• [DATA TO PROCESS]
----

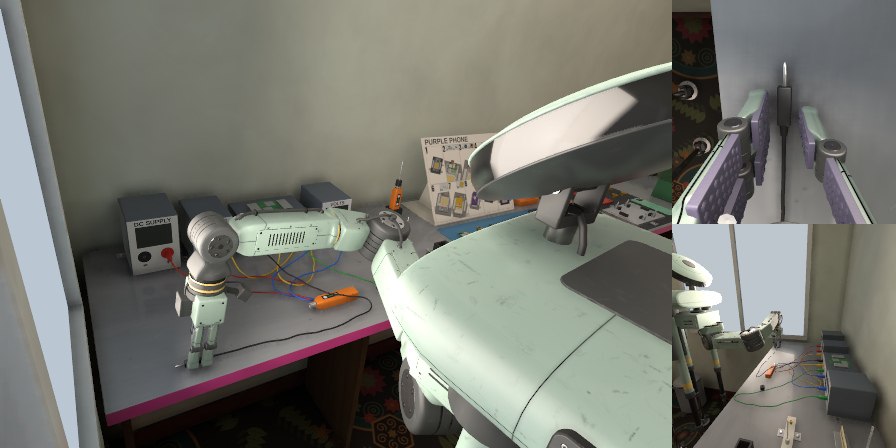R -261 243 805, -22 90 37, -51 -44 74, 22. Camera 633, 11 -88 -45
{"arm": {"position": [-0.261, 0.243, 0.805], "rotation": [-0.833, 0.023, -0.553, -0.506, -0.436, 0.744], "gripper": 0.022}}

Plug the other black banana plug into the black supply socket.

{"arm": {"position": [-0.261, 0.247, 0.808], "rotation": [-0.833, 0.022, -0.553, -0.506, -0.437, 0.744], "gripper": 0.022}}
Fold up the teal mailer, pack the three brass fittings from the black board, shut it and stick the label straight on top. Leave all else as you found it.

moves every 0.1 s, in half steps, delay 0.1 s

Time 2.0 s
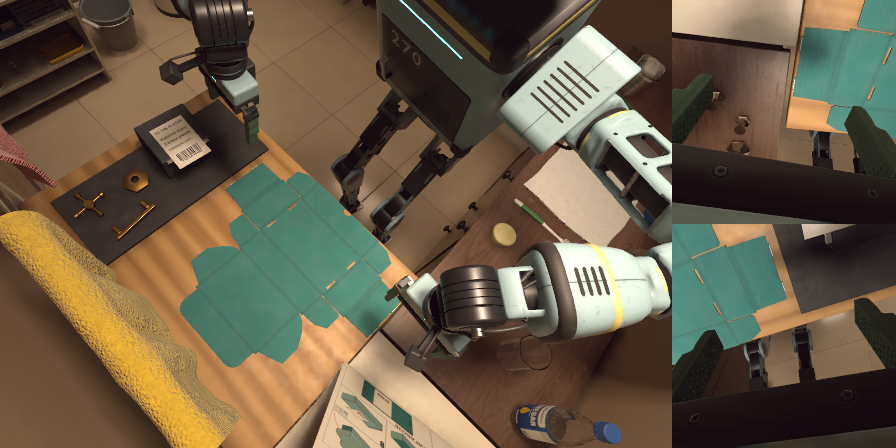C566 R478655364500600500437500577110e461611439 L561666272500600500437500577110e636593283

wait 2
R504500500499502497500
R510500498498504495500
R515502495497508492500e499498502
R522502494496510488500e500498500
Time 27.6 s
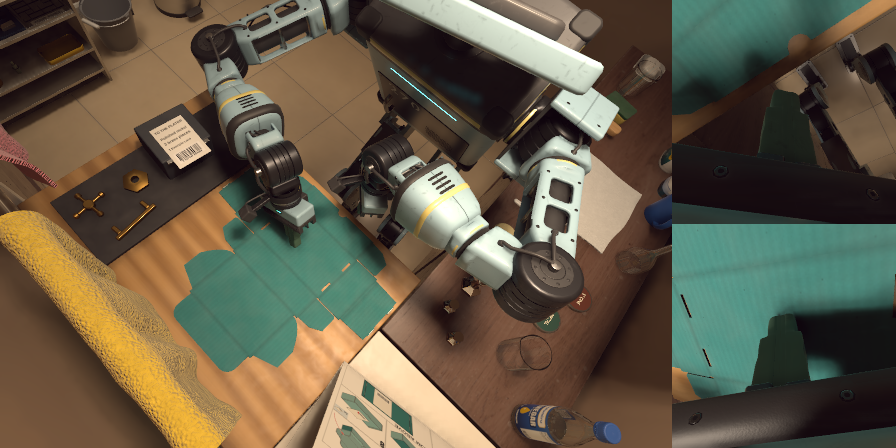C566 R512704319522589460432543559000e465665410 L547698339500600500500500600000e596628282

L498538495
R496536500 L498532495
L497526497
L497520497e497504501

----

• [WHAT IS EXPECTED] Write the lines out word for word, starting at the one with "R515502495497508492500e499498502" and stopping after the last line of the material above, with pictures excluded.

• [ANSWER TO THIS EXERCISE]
R515502495497508492500e499498502
R522502494496510488500e500498500
Time 27.6 s
C566 R512704319522589460432543559000e465665410 L547698339500600500500500600000e596628282

L498538495
R496536500 L498532495
L497526497
L497520497e497504501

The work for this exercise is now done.